Gambar 2.2 Patogenesis fibrosis dan sirosis hati (Silbernagl S 2000)

2.2 HIPERTENSI PORTAL

  Hipertensi portal adalah peninggian tekanan dari sistem porta, dapat dakibatkan oleh penyebab sirotik atau non-sirotik. Pada awal diagnosa sirosis hati, hipertensi portal terdapat pada 60% pasien sirosis dekompensata dan pada 40% pasien sirosis kompensata. Sirosis hati adalah penyebab paling banyak dari hipertensi portal, dan mencakup 95% dari selurush kasus hipertensi portal yang ditemui di klinik (Choudury J 2006).

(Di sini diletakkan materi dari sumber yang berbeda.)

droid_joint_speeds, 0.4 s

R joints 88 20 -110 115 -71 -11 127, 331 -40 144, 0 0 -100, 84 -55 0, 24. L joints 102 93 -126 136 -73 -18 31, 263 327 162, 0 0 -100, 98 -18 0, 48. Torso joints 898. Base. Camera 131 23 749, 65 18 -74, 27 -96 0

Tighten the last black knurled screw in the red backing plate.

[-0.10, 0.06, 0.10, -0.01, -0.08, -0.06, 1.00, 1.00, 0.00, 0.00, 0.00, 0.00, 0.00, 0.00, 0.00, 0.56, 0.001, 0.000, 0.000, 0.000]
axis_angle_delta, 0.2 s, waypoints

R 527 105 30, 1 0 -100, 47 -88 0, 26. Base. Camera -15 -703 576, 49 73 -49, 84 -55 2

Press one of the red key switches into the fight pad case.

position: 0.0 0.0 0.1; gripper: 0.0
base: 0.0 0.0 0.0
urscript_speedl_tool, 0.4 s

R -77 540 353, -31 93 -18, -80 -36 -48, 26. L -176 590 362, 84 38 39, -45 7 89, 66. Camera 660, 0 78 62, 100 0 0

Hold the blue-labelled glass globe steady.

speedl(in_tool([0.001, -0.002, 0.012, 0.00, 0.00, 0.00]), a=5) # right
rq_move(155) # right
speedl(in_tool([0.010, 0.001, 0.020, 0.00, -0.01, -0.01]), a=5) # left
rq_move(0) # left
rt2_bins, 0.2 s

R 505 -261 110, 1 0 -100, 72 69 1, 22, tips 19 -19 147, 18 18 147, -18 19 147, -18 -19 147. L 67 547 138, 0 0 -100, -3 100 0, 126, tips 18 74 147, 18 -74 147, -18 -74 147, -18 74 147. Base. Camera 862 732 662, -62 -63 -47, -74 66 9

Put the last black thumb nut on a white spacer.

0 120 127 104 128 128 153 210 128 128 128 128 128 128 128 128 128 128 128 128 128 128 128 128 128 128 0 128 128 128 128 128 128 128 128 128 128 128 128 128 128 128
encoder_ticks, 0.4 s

  Darah vena dari lambung, usus, limpa, pankreas dan kandung empedu mengalir melalui vena porta menuju ke hati, di mana pada sinusoid hati akan bercampur dengan darah dari arteri hepatik yang kaya oksigen, dan akan mengalami kontak dengan hepatosit. Sistem porta adalah semua sistem vena yang mengalirkan darah menuju hati yang berasal dari saluran cerna di rongga abdomen, limpa, dan kandung empedu. Vena porta masuk ke hati melalui porta hepatic, yang membagi menjadi dua bagian yang masing-masing membagi menuju tiap lobus. Vena porta merupakan penyatuan dari vena mesenterika superior dan lienalis.Vena porta terletak di anterior kaput pankreas setinggi vertebra lumbal 2, sedikit sebalah kanan garis tengah.Di dalam hati vena porta membentuk cabang yang mengaliri hati yang berjalan seiring dengan arteri hepatica.Vena mesenterika superior merupakan muara dari aliran darah vena yang berasal dari intestinal, kolon dan kaput pankreas dan kadang dari lambung melalui vena gastroepiploika kanan.Sedangkan vena lienalis merupakan muara 5-15 cabang dari vena di hilus limpa dan dari beberapa vena gastrika breves yang bermuara di sepanjang vena lienalis yang terletak di ekor dan badan pankreas.Vena menampung darah dari kaput pankreas dan vena gastroepiploika kiri yang bermuara di dekat limpa, dan darah dari mesenterika inferior yang berasal dari kolon kiri dan rectum. Kecepatan aliran vena porta mencapai 1000- 1200 ml/menit dan memasok 72% kebutuhan oksigen total.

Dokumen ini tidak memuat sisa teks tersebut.